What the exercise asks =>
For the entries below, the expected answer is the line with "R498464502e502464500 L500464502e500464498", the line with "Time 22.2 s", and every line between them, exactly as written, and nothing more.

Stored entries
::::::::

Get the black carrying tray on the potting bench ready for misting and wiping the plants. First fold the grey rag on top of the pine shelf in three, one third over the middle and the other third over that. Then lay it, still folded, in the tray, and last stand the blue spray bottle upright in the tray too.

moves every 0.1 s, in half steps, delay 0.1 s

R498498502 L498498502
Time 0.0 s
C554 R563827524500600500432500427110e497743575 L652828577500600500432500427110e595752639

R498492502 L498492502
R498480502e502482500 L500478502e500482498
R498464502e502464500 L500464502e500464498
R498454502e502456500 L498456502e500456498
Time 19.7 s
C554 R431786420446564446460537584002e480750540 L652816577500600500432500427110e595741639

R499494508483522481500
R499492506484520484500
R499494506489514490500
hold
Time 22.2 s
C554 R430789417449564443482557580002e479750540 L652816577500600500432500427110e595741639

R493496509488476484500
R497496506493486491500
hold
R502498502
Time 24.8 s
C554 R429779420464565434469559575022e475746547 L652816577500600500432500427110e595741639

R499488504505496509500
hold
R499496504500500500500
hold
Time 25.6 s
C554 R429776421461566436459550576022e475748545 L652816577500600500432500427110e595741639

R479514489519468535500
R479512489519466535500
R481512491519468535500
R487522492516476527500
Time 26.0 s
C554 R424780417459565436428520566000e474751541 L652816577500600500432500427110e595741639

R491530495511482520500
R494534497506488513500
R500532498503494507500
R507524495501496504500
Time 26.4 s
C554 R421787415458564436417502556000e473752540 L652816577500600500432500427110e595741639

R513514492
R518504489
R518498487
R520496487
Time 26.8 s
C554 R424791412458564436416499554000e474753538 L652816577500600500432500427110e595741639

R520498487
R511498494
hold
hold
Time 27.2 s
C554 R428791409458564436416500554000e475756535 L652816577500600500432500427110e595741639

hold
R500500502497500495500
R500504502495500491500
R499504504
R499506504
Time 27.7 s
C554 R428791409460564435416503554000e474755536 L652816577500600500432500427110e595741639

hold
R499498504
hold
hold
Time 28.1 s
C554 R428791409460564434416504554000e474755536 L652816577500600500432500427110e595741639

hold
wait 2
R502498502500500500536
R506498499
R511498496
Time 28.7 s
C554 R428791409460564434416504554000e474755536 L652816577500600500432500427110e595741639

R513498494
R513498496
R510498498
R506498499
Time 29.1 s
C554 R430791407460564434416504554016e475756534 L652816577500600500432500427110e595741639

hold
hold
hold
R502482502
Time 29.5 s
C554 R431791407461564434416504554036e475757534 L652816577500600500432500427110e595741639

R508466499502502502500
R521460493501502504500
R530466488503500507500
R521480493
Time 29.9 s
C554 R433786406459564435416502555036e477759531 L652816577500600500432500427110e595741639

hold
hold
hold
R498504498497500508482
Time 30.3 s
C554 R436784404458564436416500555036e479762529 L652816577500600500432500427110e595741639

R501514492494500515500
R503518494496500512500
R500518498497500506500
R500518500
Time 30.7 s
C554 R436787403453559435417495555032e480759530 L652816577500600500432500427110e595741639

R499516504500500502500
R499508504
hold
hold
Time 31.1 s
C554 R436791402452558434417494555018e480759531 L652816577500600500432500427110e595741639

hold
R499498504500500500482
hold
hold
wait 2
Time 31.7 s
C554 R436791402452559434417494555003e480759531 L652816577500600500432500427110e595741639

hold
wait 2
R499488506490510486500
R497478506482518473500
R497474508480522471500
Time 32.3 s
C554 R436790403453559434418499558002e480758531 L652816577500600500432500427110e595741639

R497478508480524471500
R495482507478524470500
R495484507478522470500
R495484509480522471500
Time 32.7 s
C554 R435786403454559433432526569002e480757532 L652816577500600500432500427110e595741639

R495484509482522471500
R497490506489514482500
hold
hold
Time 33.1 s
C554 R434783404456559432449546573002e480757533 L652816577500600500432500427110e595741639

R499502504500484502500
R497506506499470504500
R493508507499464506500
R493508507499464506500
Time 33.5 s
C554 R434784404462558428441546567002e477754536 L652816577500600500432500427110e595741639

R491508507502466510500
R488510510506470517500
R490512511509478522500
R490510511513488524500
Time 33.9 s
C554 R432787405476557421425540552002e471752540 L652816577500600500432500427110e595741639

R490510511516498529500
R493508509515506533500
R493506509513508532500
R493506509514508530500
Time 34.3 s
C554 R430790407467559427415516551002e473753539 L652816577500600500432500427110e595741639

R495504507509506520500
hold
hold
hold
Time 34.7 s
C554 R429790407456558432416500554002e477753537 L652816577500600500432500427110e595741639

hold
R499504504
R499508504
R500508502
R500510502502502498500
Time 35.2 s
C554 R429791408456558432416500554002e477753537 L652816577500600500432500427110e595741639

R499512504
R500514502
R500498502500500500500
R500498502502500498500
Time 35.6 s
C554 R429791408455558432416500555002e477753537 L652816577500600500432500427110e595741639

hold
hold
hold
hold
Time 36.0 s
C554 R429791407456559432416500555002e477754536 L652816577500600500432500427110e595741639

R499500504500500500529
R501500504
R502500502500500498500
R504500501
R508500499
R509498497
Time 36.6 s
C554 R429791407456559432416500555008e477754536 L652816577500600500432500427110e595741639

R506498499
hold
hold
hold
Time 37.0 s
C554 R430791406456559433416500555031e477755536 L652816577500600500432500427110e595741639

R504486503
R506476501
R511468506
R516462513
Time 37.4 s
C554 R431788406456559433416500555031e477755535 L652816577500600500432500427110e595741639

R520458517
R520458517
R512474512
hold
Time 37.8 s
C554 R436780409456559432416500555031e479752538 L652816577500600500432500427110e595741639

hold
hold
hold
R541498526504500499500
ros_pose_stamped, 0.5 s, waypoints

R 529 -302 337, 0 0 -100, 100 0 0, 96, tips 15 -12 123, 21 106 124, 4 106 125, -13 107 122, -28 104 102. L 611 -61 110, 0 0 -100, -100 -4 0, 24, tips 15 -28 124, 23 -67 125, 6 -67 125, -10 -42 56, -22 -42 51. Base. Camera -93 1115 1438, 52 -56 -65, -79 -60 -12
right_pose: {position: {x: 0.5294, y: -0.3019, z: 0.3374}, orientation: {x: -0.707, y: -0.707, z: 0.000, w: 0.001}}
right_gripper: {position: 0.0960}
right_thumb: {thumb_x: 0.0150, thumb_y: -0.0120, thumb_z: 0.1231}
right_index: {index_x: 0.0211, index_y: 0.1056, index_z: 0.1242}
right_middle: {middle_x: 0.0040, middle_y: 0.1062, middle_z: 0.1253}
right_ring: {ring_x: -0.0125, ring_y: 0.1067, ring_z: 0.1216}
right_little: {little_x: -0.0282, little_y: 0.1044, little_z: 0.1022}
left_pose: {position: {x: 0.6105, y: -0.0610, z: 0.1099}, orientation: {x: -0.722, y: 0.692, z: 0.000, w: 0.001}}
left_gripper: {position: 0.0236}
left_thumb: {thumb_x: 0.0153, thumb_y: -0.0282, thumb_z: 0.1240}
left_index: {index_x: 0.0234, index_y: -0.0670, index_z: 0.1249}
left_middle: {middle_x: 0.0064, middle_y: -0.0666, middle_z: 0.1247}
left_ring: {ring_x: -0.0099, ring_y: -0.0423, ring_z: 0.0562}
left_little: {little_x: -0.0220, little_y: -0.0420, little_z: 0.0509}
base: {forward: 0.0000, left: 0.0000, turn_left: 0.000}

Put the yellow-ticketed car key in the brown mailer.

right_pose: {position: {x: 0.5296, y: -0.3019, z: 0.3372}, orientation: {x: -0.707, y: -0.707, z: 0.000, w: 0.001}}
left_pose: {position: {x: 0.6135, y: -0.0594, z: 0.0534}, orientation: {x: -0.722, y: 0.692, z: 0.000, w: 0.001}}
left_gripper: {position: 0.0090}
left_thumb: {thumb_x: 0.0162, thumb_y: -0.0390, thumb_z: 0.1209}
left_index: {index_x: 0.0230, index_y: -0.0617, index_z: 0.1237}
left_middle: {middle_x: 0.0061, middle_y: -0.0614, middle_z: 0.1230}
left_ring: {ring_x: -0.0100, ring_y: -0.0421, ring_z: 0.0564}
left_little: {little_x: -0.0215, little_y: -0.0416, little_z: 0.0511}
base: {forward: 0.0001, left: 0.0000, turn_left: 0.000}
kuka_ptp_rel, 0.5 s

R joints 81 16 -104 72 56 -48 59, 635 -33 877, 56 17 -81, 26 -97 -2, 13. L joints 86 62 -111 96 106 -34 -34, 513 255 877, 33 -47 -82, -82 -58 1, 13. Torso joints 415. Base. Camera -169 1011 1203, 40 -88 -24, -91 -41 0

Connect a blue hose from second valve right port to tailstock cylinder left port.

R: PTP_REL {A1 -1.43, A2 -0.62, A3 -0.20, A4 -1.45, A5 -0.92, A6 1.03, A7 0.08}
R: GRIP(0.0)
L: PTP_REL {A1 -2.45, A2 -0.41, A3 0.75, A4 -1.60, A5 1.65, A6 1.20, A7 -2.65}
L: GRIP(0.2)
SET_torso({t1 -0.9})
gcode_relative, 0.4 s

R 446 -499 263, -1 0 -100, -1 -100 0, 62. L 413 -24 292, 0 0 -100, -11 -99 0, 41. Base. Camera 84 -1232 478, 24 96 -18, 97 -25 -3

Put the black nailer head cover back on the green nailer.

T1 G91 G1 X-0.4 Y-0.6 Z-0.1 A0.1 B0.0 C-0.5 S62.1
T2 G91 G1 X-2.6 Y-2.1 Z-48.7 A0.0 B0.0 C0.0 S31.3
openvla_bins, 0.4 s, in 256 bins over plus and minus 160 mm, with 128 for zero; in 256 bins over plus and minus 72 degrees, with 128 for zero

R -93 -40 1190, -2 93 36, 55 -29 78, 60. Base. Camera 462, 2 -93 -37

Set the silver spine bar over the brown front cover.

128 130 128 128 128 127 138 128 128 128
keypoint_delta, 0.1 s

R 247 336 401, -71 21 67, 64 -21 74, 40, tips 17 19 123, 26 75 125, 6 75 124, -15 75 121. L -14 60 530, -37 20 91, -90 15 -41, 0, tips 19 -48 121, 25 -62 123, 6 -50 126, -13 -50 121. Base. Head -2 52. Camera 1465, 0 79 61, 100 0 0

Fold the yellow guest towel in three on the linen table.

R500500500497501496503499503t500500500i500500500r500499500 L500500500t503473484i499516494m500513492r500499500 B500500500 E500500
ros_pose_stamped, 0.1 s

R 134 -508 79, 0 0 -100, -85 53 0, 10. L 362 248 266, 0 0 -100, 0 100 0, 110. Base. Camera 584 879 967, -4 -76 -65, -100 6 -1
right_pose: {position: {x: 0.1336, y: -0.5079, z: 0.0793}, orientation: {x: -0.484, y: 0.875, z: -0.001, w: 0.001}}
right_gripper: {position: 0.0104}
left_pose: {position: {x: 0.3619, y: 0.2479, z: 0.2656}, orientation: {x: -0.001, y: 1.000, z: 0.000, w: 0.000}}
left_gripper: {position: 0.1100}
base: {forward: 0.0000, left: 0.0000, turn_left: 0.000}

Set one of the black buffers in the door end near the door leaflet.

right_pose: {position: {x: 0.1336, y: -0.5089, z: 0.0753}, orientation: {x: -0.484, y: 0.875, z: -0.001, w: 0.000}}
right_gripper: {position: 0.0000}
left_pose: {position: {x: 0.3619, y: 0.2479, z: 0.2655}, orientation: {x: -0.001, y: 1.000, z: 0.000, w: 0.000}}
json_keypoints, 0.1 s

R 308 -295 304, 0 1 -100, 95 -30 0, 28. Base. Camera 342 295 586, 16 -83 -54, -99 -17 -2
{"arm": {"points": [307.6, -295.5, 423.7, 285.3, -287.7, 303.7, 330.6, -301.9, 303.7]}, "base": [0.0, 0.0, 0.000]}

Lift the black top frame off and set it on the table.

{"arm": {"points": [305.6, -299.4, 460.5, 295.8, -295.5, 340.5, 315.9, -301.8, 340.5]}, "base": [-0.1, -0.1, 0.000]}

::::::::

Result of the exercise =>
R498464502e502464500 L500464502e500464498
R498454502e502456500 L498456502e500456498
Time 19.7 s
C554 R431786420446564446460537584002e480750540 L652816577500600500432500427110e595741639

R499494508483522481500
R499492506484520484500
R499494506489514490500
hold
Time 22.2 s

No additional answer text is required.